According to a preferred embodiment of the present invention, the current output unit comprises a third current source; the capacitor unit comprises a second control switch, a second capacitor and a third capacitor; wherein when the duty cycle detection unit detects the duty cycle being less than the default threshold, a first control signal is transmitted the second control switch; when the duty cycle detection unit detects the duty cycle being larger than the default threshold, a second control signal is transmitted the second control switch; the second control switch comprises a first end, a second end, a third end and a fourth end; the first end is connected to the duty cycle detection unit; when the first end receives the first control signal; the fourth end is connected to the second end; when the first end receives the second control signal; the fourth end is connected to the third end; one end of the second capacitor is connected to the second end of the second control switch; the other end of the second capacitor is grounded; the second capacitor provides a first capacitance; one end of the third capacitor is connected to the third end of the second control switch; the other end of the third capacitor is grounded; the third capacitor provides a second capacitance; the third current source is connected to the fourth end of the second control switch and the first input end of the comparator.

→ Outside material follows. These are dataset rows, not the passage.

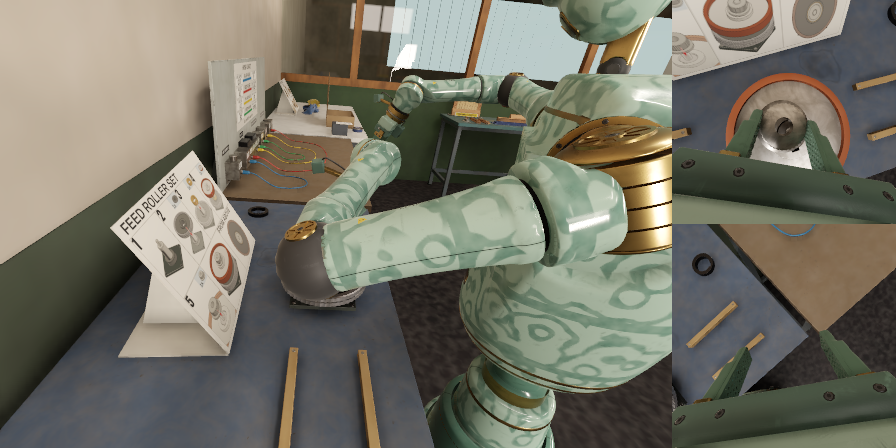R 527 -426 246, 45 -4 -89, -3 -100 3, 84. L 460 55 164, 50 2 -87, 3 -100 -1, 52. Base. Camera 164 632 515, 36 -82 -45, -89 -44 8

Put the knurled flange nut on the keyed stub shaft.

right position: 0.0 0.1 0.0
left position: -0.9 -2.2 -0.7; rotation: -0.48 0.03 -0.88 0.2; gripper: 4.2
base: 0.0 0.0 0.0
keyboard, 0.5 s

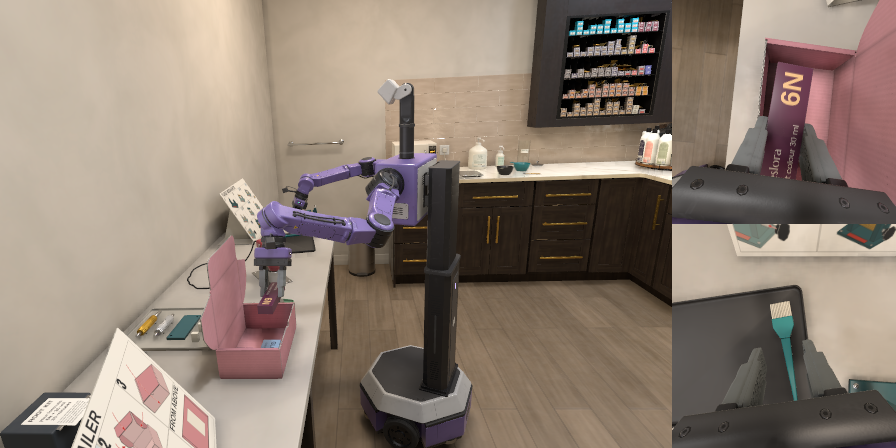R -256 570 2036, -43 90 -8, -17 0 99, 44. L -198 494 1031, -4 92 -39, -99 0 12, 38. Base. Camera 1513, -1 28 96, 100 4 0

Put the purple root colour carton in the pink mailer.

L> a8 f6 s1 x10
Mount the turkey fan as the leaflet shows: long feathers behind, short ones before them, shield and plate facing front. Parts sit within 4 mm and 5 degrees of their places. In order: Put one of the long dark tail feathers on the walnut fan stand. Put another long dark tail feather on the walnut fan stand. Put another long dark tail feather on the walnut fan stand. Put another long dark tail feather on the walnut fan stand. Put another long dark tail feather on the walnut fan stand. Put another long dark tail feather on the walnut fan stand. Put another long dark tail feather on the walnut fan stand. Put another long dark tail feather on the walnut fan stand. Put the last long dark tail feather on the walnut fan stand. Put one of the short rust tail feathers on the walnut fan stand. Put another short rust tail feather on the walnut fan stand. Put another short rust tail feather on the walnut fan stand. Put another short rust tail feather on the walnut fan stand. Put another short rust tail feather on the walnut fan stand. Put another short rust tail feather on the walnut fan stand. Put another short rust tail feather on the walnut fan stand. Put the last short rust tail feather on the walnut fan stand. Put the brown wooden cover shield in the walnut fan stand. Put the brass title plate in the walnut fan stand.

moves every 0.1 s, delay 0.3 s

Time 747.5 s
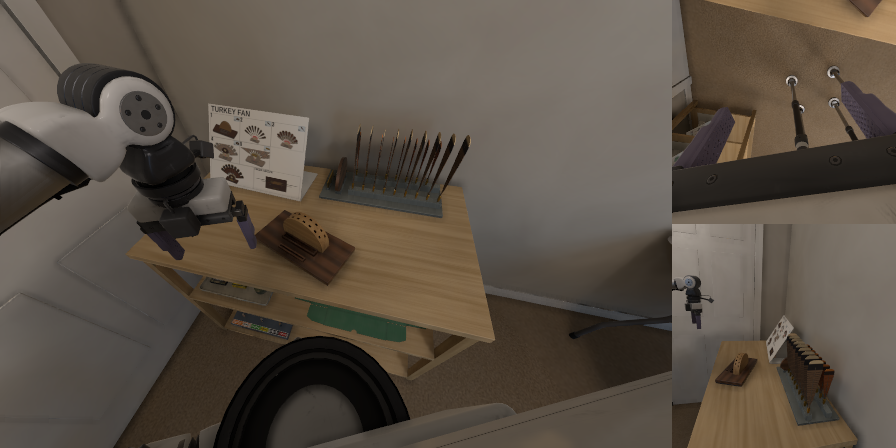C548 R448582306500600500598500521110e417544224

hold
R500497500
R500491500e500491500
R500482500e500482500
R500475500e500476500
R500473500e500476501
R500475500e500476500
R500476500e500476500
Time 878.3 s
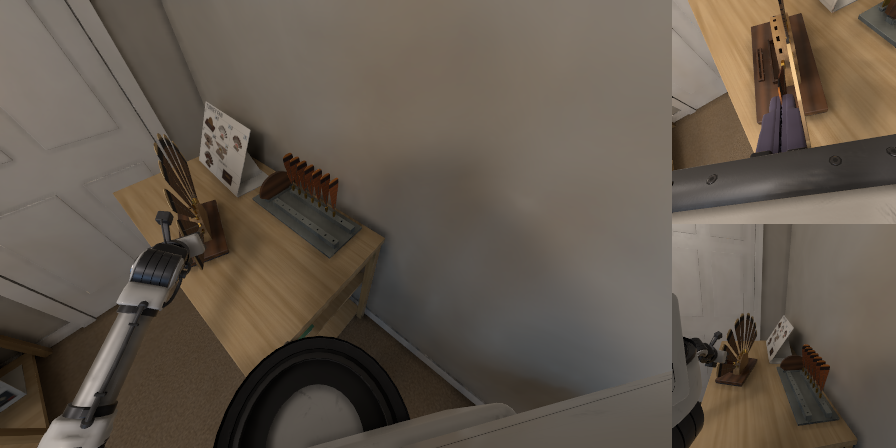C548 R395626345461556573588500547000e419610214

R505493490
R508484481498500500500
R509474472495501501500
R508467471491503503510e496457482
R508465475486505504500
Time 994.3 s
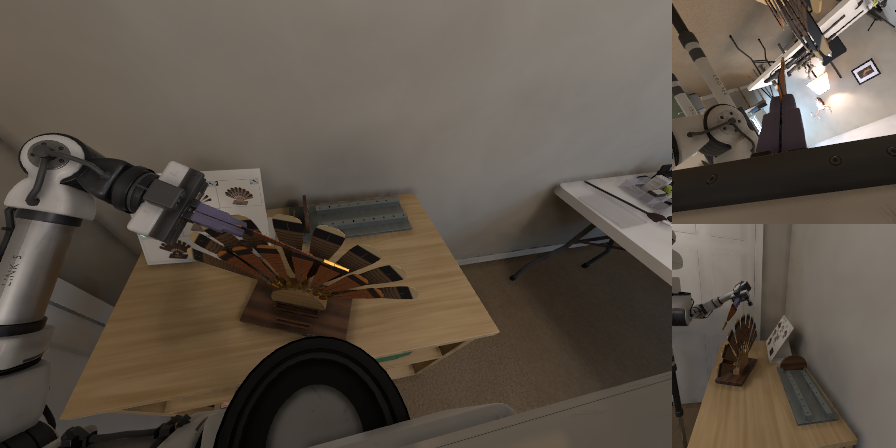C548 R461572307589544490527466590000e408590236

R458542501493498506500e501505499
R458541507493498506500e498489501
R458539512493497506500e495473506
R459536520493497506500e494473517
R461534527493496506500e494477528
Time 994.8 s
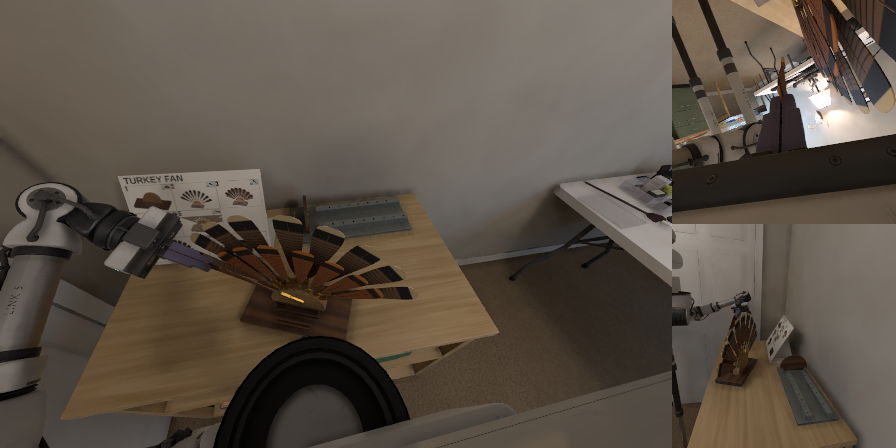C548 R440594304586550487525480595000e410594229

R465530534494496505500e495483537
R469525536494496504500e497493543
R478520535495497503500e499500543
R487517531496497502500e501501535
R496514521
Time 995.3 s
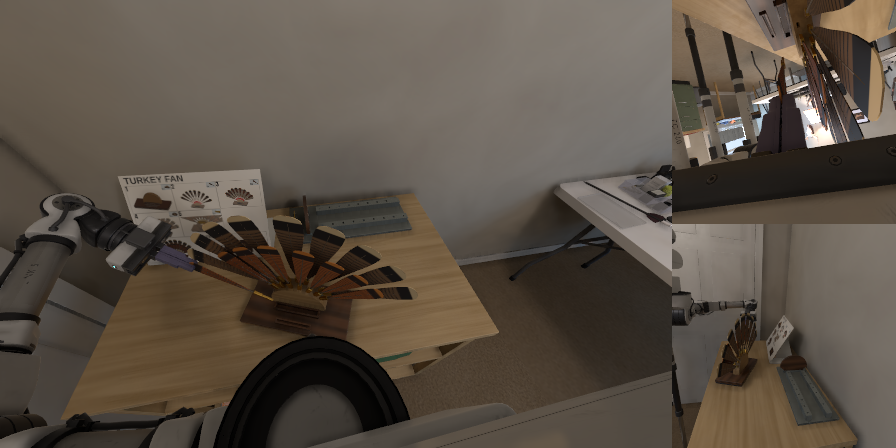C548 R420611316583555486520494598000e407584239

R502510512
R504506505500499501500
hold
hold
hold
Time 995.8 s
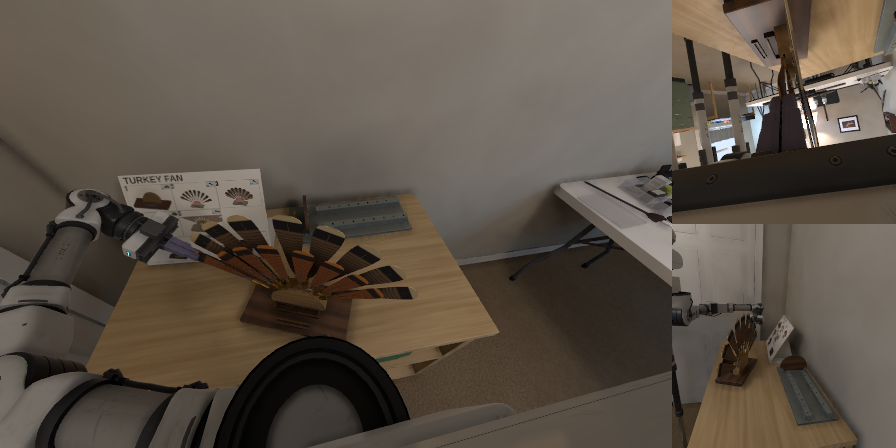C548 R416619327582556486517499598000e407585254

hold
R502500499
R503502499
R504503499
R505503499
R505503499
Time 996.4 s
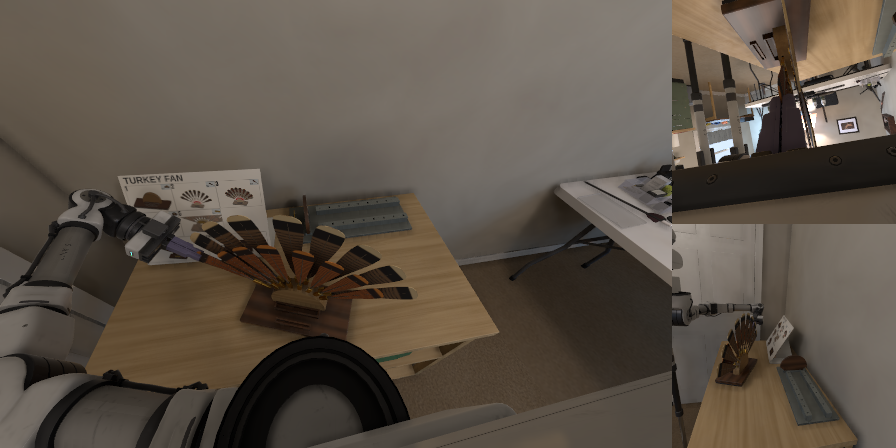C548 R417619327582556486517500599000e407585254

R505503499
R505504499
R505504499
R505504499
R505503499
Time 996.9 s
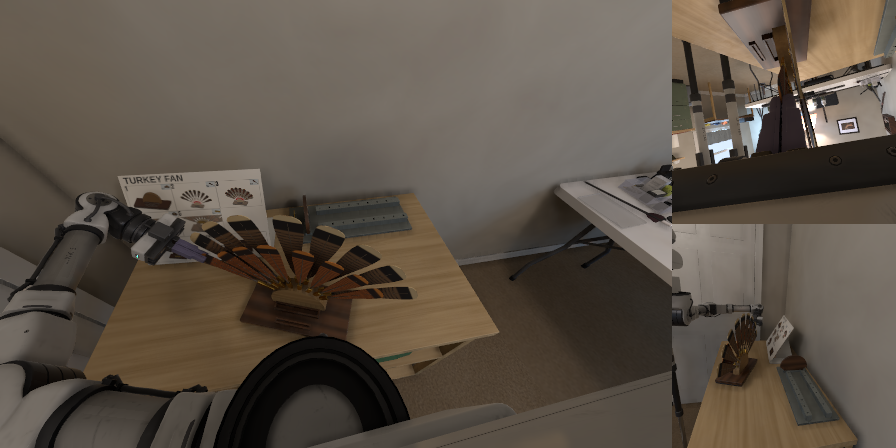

According to a preferred embodiment of the present invention, the duty cycle detection unit, the current output unit and the comparator are packaged in a single package.

In summary, through increasing the output current of the current output unit or reducing the capacitance provided by the capacitor unit, the LED light-adjustment driver module, backlight module and LCD of the present invention can increase the charging speed of the capacitor unit to reduce the time required for the voltage of the capacitor unit to reach the threshold voltage, avoid the flickering problem and improve the lighting quality.

BRIEF DESCRIPTION OF THE DRAWINGS

To make the technical solution of the embodiments according to the present invention, a brief description of the drawings that are necessary for the illustration of the embodiments will be given as follows. Apparently, the drawings described below show only example embodiments of the present invention and for those having ordinary skills in the art, other drawings may be easily obtained from these drawings without paying any creative effort. In the drawings:

FIG. 1 is a schematic view showing the structure of a known LED light-adjustment driver circuit;

FIG. 2 is a schematic view showing the circuit of the first embodiment of an LED light-adjustment driver module according to the present invention:

FIG. 3 is a schematic view showing the circuit of the second embodiment of an LED Light-adjustment driver module according to the present invention; and

FIG. 4 is a schematic view showing the circuit of the third embodiment of an LED light-adjustment driver module according to the present invention.

DETAILED DESCRIPTION OF THE PREFERRED EMBODIMENTS

The following provides a clear and complete description of the technical solution according to the present invention using the drawing and the embodiment. Apparently, the drawings described below show only example embodiments of the present invention, instead of all embodiments. For other embodiments based on the disclosed drawings and embodiments, and obtained by those having ordinary skills in the art without paying any creative effort are also within the scope of the present invention,

Referring to FIG. 2, FIG. 2 is a schematic view showing the circuit of the first embodiment of an LED light-adjustment driver module according to the present invention. The LED light-adjustment driver module comprises a duty cycle detection unit M, a current output unit S0, a comparator B and a capacitor unit C0.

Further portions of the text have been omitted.